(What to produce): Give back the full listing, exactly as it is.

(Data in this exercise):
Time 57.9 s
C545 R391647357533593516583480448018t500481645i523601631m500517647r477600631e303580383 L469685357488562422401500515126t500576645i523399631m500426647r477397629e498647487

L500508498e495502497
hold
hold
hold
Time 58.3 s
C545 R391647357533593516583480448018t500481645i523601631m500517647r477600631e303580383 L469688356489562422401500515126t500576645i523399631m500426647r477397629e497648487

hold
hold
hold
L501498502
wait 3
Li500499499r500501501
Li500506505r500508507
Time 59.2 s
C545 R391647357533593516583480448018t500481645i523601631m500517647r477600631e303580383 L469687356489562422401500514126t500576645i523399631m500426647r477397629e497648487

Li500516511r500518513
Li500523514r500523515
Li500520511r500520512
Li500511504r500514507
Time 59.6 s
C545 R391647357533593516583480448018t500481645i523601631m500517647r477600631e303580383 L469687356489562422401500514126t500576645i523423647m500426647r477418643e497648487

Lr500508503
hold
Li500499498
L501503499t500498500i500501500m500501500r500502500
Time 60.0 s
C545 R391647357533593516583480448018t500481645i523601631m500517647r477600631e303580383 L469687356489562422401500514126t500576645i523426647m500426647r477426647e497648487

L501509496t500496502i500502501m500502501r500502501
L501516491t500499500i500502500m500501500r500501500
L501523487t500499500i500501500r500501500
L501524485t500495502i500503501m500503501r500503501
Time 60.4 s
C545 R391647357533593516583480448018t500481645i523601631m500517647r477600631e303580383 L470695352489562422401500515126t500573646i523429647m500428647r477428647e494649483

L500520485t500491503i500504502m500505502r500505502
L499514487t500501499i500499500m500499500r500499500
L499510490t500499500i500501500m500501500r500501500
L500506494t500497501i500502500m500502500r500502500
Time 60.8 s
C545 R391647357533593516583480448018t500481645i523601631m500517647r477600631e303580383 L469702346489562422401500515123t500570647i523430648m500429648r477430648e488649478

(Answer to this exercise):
Time 57.9 s
C545 R391647357533593516583480448018t500481645i523601631m500517647r477600631e303580383 L469685357488562422401500515126t500576645i523399631m500426647r477397629e498647487

L500508498e495502497
hold
hold
hold
Time 58.3 s
C545 R391647357533593516583480448018t500481645i523601631m500517647r477600631e303580383 L469688356489562422401500515126t500576645i523399631m500426647r477397629e497648487

hold
hold
hold
L501498502
wait 3
Li500499499r500501501
Li500506505r500508507
Time 59.2 s
C545 R391647357533593516583480448018t500481645i523601631m500517647r477600631e303580383 L469687356489562422401500514126t500576645i523399631m500426647r477397629e497648487

Li500516511r500518513
Li500523514r500523515
Li500520511r500520512
Li500511504r500514507
Time 59.6 s
C545 R391647357533593516583480448018t500481645i523601631m500517647r477600631e303580383 L469687356489562422401500514126t500576645i523423647m500426647r477418643e497648487

Lr500508503
hold
Li500499498
L501503499t500498500i500501500m500501500r500502500
Time 60.0 s
C545 R391647357533593516583480448018t500481645i523601631m500517647r477600631e303580383 L469687356489562422401500514126t500576645i523426647m500426647r477426647e497648487

L501509496t500496502i500502501m500502501r500502501
L501516491t500499500i500502500m500501500r500501500
L501523487t500499500i500501500r500501500
L501524485t500495502i500503501m500503501r500503501
Time 60.4 s
C545 R391647357533593516583480448018t500481645i523601631m500517647r477600631e303580383 L470695352489562422401500515126t500573646i523429647m500428647r477428647e494649483

L500520485t500491503i500504502m500505502r500505502
L499514487t500501499i500499500m500499500r500499500
L499510490t500499500i500501500m500501500r500501500
L500506494t500497501i500502500m500502500r500502500
Time 60.8 s
C545 R391647357533593516583480448018t500481645i523601631m500517647r477600631e303580383 L469702346489562422401500515123t500570647i523430648m500429648r477430648e488649478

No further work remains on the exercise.